Новые произведения означали новые тревоги.
«Ничего не получается! — читаем в одном из писем этой поры. — Все плохо! Все просто ужасно! Я полностью опустошен. Проклятье! И они еще смеют называть меня мастером! Да что они понимают? Что во мне от мастера, кроме намерений?»[119]
Усталость художника легко объяснима. Чем, как не гениальностью, надо обладать, чтобы, подобно Моне, работать над тринадцатью, а то и четырнадцатью полотнами одновременно?
Он жил собором почти два месяца — с 16 февраля по 11 апреля. Это значит, что он провел возле него больше 50 дней — дней, заполненных, по его собственному выражению, «лихорадочной работой».
Письма, которые он писал в это время Алисе[120], для нас поистине бесценны. Так, из одного из них мы узнаем, что он нередко делил трапезу с братом Леоном, устроившимся в Девиле и работавшим на небольшом химическом предприятии, куда вскоре поступил и Жан.
«У меня складывается впечатление, — писал Клод, — что эти двое отнюдь не созданы для сотрудничества».
В другом говорится, что Жан неважно выглядит и часто жалуется на боли в животе.
«Его заперло так, что неизвестно, каким ключом открыть…»
Из той же переписки нам известно, что Марта путешествовала, а «дражайшая» Алиса мучилась болью в ноге.

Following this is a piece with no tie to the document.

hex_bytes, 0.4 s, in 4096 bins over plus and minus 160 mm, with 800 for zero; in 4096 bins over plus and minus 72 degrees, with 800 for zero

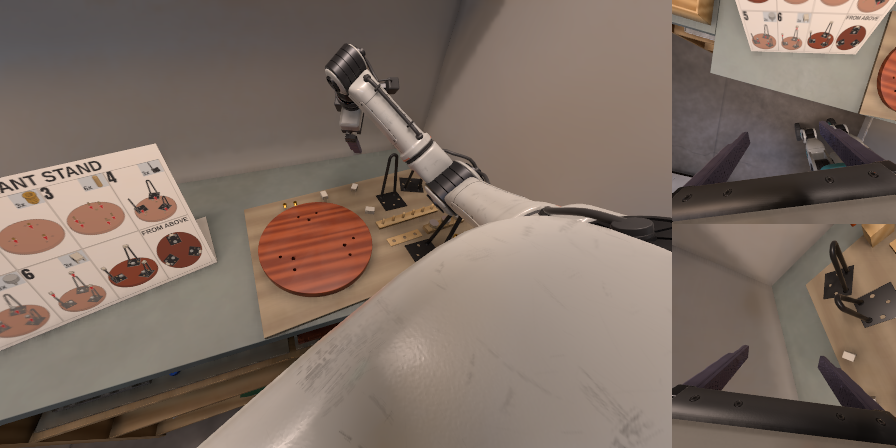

«Ты должна пойти к доктору! Это надо было сделать сразу. С такими болями нельзя тянуть…»
О чем еще рассказывают эти письма? О том, что талия молодой миссис Батлер заметно округлилась; о том, что Моне приобрел петуха и курицу для своего птичника (но так и не сумел найти петуха уданской породы!); о том, что он заказал партию страсбургского паштета и давал указания, как его хранить (в холодном месте!). Наконец, они свидетельствуют о том, что он всерьез занялся разведением цветов и тратил немало усилий, разыскивая редкие сорта.
«Пусть Эжен хорошенько накроет тригридии — ближе к полнолунию возможны заморозки. Наконец-то нашел дикую редьку! Пересылаю рассаду в Вернон; проследи, чтобы ее не повредили, когда будут распаковывать. Вели Бланш заново написать этикетки. Если пойдет град, пусть Эжен опустит в теплице стекла…»
Из его писем явствует, что он устал. У него болело горло — слишком много курил! — и его мучил кашель; временами накатывало что-то вроде забытья и сердце сбоило. На левой руке у него воспалился большой палец, пораненный слишком тяжелой палитрой. И он торопился домой — заняться только что купленным участком земли перед домом. Он мечтал превратить его в сад, подсмотренный на одной из японских гравюр…
Глава 20
ГОСПОДИН ПРЕФЕКТ
«Пусть эти уроженцы Живерни катятся куда подальше, и инженеры вместе с ними! У меня от них одни неприятности! С меня довольно! Хватит! Растения можете выкинуть в реку, пусть там и растут! А участок пусть берет себе кто хочет…»[121]
Вечером 20 марта Моне, находившийся в номере руанской гостиницы, буквально кипел от ярости.
5 февраля он оформил у вернонского нотариуса г-на Леклерка акт приобретения в собственность небольшого земельного участка (площадью примерно 1300 квадратных метров), расположенного чуть ниже его сада. Он давно заглядывался на этот клочок земли, и вот наконец его желание осуществилась. Теперь ему было достаточно пересечь так называемый Королевский тракт, перебраться через узкоколейку Жизор-Паси, и он оказывался в своем владении, в месте, о котором столько мечтал.
Да и кто бы отказался стать владельцем сада, через который течет ручей? Моне ликовал. Небольшой приток Эпты действительно делал здесь петлю, пробегая по краю приобретенной художником земли. Этот игривый ручеек даст рождение не одному живописному шедевру, в этом он не сомневался.
И вдруг затея едва не сорвалась. Деревенские жители заподозрили неладное. «Кто его знает, этого художника? — шепотом судачили они. — Сажает не пойми чего, еще напустит в ручей отравы, а нам этой водой скотину поить!»
На самом деле ничего сажать в самом ручье Моне не собирался. Он хотел лишь вырыть небольшой водоем для разведения водных растений. Но, чтобы водоем не пересох, ему требуется вода! Об этом он и сообщил в письме к префекту департамента Эра, с которым сегодня можно ознакомиться в местном архиве. Он намеревался провести от ручья к водоему «небольшой открытый с обеих сторон канал, снабженный запорным устройством».